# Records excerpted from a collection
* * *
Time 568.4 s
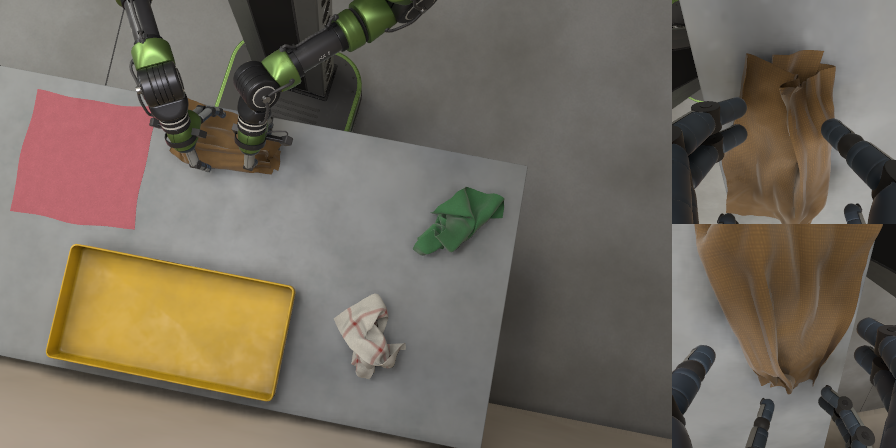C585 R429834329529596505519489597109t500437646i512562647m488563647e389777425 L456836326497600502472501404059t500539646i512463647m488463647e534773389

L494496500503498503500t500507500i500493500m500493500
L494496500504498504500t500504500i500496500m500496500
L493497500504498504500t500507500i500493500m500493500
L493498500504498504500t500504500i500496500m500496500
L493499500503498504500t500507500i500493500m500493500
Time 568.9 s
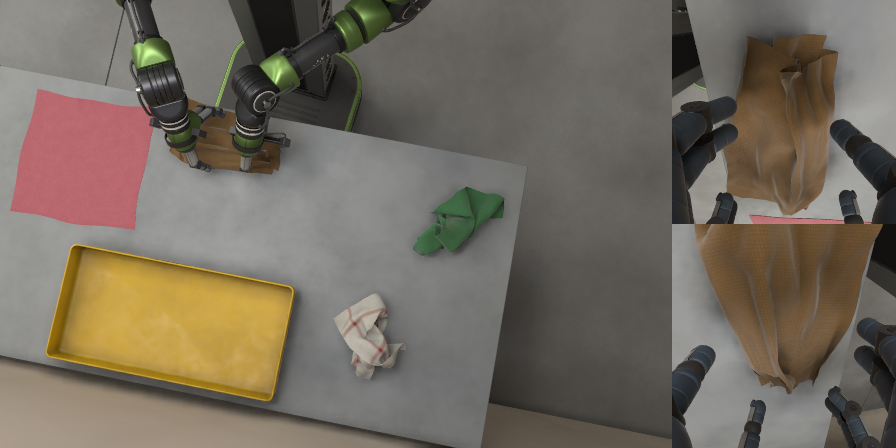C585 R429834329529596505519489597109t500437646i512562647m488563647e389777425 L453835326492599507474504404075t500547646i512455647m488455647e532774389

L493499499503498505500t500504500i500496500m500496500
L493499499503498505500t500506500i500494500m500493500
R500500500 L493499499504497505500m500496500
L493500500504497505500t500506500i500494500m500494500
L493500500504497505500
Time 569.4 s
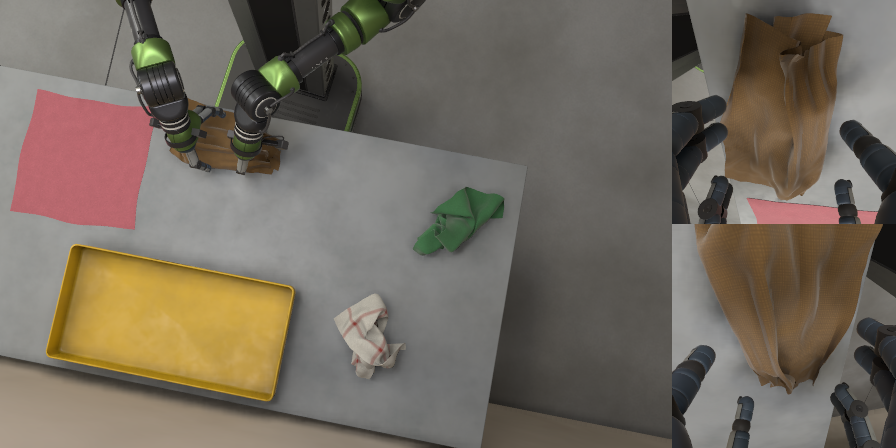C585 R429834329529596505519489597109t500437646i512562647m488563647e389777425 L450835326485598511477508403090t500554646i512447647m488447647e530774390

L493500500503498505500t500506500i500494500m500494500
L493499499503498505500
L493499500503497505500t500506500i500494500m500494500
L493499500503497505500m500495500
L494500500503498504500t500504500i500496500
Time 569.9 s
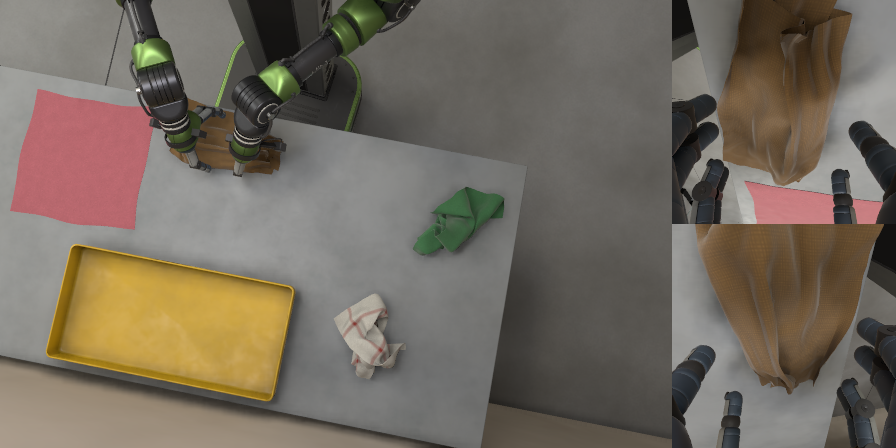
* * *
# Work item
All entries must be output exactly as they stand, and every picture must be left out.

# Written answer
Time 568.4 s
C585 R429834329529596505519489597109t500437646i512562647m488563647e389777425 L456836326497600502472501404059t500539646i512463647m488463647e534773389

L494496500503498503500t500507500i500493500m500493500
L494496500504498504500t500504500i500496500m500496500
L493497500504498504500t500507500i500493500m500493500
L493498500504498504500t500504500i500496500m500496500
L493499500503498504500t500507500i500493500m500493500
Time 568.9 s
C585 R429834329529596505519489597109t500437646i512562647m488563647e389777425 L453835326492599507474504404075t500547646i512455647m488455647e532774389

L493499499503498505500t500504500i500496500m500496500
L493499499503498505500t500506500i500494500m500493500
R500500500 L493499499504497505500m500496500
L493500500504497505500t500506500i500494500m500494500
L493500500504497505500
Time 569.4 s
C585 R429834329529596505519489597109t500437646i512562647m488563647e389777425 L450835326485598511477508403090t500554646i512447647m488447647e530774390

L493500500503498505500t500506500i500494500m500494500
L493499499503498505500
L493499500503497505500t500506500i500494500m500494500
L493499500503497505500m500495500
L494500500503498504500t500504500i500496500
Time 569.9 s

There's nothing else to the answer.